Shortly after Friedrich took office, the nickname Winter King appeared for the first time. A leaflet from the imperial side shows the chronogram F r ID er ICV s I. R e X H ye MI s (Fridericus I. Winterkönig) for the first time, whereby the capitalized letters, put in the correct order, result in the Roman number MDCXVIIII for 1619 ( see illustration of a Palatine pamphlet on which this chronogram was also used). Protestant Palatinate journalists reacted to this derisive name several times in the course of 1619 and 1620 with defensive writings and even with the rededication of the derisive name. For example, on a leaflet defending the acceptance of the crown as God's will, the term winter lion is found . With God's help, Friedrich would also become a summer lion and defend the crown of Bohemia against troublemakers and liars.
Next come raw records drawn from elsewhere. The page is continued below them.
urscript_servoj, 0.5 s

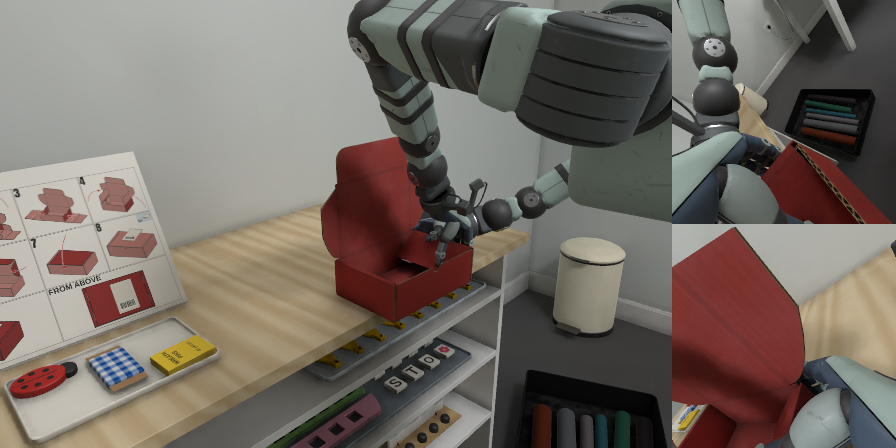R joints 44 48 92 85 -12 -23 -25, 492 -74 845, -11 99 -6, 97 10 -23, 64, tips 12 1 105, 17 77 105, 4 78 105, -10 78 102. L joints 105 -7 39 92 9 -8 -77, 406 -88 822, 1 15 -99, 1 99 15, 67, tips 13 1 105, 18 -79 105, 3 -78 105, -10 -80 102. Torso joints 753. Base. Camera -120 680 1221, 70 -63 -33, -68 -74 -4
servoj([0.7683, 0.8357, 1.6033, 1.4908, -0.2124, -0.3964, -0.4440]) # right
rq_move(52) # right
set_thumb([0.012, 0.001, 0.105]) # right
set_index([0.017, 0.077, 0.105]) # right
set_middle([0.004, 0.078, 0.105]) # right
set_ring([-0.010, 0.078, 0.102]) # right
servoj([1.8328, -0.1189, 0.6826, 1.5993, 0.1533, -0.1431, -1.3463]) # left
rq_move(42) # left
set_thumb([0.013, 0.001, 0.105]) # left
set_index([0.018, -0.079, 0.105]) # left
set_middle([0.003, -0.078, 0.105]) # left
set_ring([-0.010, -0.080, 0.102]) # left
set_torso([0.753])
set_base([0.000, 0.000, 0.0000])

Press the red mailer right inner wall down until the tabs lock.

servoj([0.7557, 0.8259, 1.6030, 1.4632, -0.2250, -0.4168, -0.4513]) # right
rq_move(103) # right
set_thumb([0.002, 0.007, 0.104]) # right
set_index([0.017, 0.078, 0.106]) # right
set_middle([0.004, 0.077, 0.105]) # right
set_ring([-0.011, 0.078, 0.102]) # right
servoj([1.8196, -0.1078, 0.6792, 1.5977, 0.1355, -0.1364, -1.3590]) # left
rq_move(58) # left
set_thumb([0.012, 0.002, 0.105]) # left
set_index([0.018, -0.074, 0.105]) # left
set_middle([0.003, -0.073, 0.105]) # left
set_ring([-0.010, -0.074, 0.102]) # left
Meanwhile, the emperor gathered supporters to regain the Bohemian crown. Since he himself was not financially able to raise an army against Friedrich, he concluded a contract with the Bavarian Duke and leader of the Catholic League Maximilian I on October 8, 1619 , according to which Maximilian had full authority over the operations in Bohemia and all conquered territories should be given as pledge for his expenses. In a secret agreement, Ferdinand assured the Bavarian elector that he would receive his electoral dignity after the defeat of Friedrich. Duke Maximilian, who had previously advocated an alliance of Catholic and Protestant princes to protect the imperial constitution and had warned his Wittelsbach cousin urgently against accepting the Bohemian crown in a letter, was admitted to the camp of the emperor, his former fellow student, when Frederick took the step and brother-in-law driven.
The Lutheran Elector Johann Georg von Sachsen also took sides with Emperor Ferdinand. His court preacher Matthias Hoë von Hoënegg accused the Bohemian government of having betrayed the Lutheran belief in the Calvinist Antichrist and exclaimed:
- The [ie God] will slap all your Imperial Majesty willful enemies on the cheeks, smash their teeth, return them and put them to shame!
In order to persuade the Elector of Saxony and the other Protestant imperial princes to support Friedrich, Chancellor Christian von Anhalt advised his king to invite all Protestant princes to a meeting in December 1619 in Nuremberg . The deliberations turned into a fiasco, as hardly any prince sent representatives. In particular, there was no ambassador for Johann Georg. Those present half-heartedly decided to secure Friedrich's Rhenish territories during his absence.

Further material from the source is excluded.